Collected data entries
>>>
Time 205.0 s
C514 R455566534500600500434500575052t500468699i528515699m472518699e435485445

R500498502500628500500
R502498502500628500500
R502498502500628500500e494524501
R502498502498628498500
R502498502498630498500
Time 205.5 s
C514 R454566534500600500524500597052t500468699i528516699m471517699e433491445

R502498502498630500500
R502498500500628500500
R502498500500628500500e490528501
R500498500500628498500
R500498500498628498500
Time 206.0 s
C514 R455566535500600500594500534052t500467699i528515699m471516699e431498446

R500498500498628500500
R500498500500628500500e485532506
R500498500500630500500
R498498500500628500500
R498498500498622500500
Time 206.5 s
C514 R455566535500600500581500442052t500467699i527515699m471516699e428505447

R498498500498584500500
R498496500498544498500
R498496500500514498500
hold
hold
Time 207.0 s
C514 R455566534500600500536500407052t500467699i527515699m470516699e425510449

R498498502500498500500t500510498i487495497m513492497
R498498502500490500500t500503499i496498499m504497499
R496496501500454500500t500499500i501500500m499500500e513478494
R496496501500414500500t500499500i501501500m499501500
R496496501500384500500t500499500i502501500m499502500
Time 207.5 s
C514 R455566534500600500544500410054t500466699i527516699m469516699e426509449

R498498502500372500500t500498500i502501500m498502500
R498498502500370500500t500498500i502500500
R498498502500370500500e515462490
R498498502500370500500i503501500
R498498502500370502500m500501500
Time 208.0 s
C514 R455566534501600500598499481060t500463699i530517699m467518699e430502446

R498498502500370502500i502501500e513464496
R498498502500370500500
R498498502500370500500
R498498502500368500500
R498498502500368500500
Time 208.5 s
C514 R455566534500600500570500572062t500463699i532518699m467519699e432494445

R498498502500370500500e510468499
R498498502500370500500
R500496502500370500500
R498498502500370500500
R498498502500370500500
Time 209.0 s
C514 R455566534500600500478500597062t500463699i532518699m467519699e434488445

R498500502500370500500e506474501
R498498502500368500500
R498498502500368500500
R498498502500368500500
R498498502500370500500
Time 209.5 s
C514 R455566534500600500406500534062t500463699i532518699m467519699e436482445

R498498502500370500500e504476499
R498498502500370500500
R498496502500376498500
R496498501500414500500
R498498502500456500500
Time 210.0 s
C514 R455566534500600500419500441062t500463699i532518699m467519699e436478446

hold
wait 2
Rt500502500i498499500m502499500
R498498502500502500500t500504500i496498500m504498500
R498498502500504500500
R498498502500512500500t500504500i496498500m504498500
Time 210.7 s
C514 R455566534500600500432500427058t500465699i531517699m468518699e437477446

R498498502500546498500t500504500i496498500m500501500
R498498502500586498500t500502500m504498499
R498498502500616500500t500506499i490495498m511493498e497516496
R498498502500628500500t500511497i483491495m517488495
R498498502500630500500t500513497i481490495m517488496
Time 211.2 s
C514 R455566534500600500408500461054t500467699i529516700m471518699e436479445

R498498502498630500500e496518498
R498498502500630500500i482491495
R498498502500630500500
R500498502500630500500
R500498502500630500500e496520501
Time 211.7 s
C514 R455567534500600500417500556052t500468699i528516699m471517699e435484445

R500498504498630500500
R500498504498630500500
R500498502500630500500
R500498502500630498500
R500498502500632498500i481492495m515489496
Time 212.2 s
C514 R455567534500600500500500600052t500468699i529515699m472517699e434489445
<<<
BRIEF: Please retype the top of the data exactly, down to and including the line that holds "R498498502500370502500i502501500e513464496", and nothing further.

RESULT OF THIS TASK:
Time 205.0 s
C514 R455566534500600500434500575052t500468699i528515699m472518699e435485445

R500498502500628500500
R502498502500628500500
R502498502500628500500e494524501
R502498502498628498500
R502498502498630498500
Time 205.5 s
C514 R454566534500600500524500597052t500468699i528516699m471517699e433491445

R502498502498630500500
R502498500500628500500
R502498500500628500500e490528501
R500498500500628498500
R500498500498628498500
Time 206.0 s
C514 R455566535500600500594500534052t500467699i528515699m471516699e431498446

R500498500498628500500
R500498500500628500500e485532506
R500498500500630500500
R498498500500628500500
R498498500498622500500
Time 206.5 s
C514 R455566535500600500581500442052t500467699i527515699m471516699e428505447

R498498500498584500500
R498496500498544498500
R498496500500514498500
hold
hold
Time 207.0 s
C514 R455566534500600500536500407052t500467699i527515699m470516699e425510449

R498498502500498500500t500510498i487495497m513492497
R498498502500490500500t500503499i496498499m504497499
R496496501500454500500t500499500i501500500m499500500e513478494
R496496501500414500500t500499500i501501500m499501500
R496496501500384500500t500499500i502501500m499502500
Time 207.5 s
C514 R455566534500600500544500410054t500466699i527516699m469516699e426509449

R498498502500372500500t500498500i502501500m498502500
R498498502500370500500t500498500i502500500
R498498502500370500500e515462490
R498498502500370500500i503501500
R498498502500370502500m500501500
Time 208.0 s
C514 R455566534501600500598499481060t500463699i530517699m467518699e430502446

R498498502500370502500i502501500e513464496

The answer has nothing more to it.